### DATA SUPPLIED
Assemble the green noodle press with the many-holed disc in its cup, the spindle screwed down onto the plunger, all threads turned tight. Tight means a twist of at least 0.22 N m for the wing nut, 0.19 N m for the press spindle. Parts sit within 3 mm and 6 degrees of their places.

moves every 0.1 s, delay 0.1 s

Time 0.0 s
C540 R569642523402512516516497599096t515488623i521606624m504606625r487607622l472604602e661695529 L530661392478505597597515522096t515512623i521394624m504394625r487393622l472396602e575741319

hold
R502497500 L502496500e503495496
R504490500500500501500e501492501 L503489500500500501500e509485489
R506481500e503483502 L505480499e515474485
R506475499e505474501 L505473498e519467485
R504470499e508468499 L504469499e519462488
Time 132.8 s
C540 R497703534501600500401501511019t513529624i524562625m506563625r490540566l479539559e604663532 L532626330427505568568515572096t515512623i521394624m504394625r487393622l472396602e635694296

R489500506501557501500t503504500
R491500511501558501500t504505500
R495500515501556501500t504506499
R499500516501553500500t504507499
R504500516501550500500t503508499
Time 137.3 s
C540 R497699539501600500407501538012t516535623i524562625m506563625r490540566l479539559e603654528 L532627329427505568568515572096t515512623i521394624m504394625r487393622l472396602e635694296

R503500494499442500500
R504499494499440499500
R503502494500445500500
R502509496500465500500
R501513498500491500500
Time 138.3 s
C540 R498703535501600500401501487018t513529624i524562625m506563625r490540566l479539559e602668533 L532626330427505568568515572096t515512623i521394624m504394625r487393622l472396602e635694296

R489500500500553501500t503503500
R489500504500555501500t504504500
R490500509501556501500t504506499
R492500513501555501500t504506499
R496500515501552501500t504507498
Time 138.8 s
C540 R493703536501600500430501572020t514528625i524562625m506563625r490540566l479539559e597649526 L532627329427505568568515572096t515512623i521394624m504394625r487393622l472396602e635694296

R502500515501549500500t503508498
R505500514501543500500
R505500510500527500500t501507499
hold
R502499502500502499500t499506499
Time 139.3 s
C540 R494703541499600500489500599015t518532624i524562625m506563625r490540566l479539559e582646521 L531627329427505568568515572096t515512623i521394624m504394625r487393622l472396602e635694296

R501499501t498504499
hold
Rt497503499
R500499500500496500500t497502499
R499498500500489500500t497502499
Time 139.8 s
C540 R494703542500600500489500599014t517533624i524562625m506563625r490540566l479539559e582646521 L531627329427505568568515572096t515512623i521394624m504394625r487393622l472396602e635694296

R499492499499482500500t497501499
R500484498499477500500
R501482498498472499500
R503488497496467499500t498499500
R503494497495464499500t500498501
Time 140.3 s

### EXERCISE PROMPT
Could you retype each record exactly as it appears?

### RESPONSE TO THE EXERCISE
Assemble the green noodle press with the many-holed disc in its cup, the spindle screwed down onto the plunger, all threads turned tight. Tight means a twist of at least 0.22 N m for the wing nut, 0.19 N m for the press spindle. Parts sit within 3 mm and 6 degrees of their places.

moves every 0.1 s, delay 0.1 s

Time 0.0 s
C540 R569642523402512516516497599096t515488623i521606624m504606625r487607622l472604602e661695529 L530661392478505597597515522096t515512623i521394624m504394625r487393622l472396602e575741319

hold
R502497500 L502496500e503495496
R504490500500500501500e501492501 L503489500500500501500e509485489
R506481500e503483502 L505480499e515474485
R506475499e505474501 L505473498e519467485
R504470499e508468499 L504469499e519462488
Time 132.8 s
C540 R497703534501600500401501511019t513529624i524562625m506563625r490540566l479539559e604663532 L532626330427505568568515572096t515512623i521394624m504394625r487393622l472396602e635694296

R489500506501557501500t503504500
R491500511501558501500t504505500
R495500515501556501500t504506499
R499500516501553500500t504507499
R504500516501550500500t503508499
Time 137.3 s
C540 R497699539501600500407501538012t516535623i524562625m506563625r490540566l479539559e603654528 L532627329427505568568515572096t515512623i521394624m504394625r487393622l472396602e635694296

R503500494499442500500
R504499494499440499500
R503502494500445500500
R502509496500465500500
R501513498500491500500
Time 138.3 s
C540 R498703535501600500401501487018t513529624i524562625m506563625r490540566l479539559e602668533 L532626330427505568568515572096t515512623i521394624m504394625r487393622l472396602e635694296

R489500500500553501500t503503500
R489500504500555501500t504504500
R490500509501556501500t504506499
R492500513501555501500t504506499
R496500515501552501500t504507498
Time 138.8 s
C540 R493703536501600500430501572020t514528625i524562625m506563625r490540566l479539559e597649526 L532627329427505568568515572096t515512623i521394624m504394625r487393622l472396602e635694296

R502500515501549500500t503508498
R505500514501543500500
R505500510500527500500t501507499
hold
R502499502500502499500t499506499
Time 139.3 s
C540 R494703541499600500489500599015t518532624i524562625m506563625r490540566l479539559e582646521 L531627329427505568568515572096t515512623i521394624m504394625r487393622l472396602e635694296

R501499501t498504499
hold
Rt497503499
R500499500500496500500t497502499
R499498500500489500500t497502499
Time 139.8 s
C540 R494703542500600500489500599014t517533624i524562625m506563625r490540566l479539559e582646521 L531627329427505568568515572096t515512623i521394624m504394625r487393622l472396602e635694296

R499492499499482500500t497501499
R500484498499477500500
R501482498498472499500
R503488497496467499500t498499500
R503494497495464499500t500498501
Time 140.3 s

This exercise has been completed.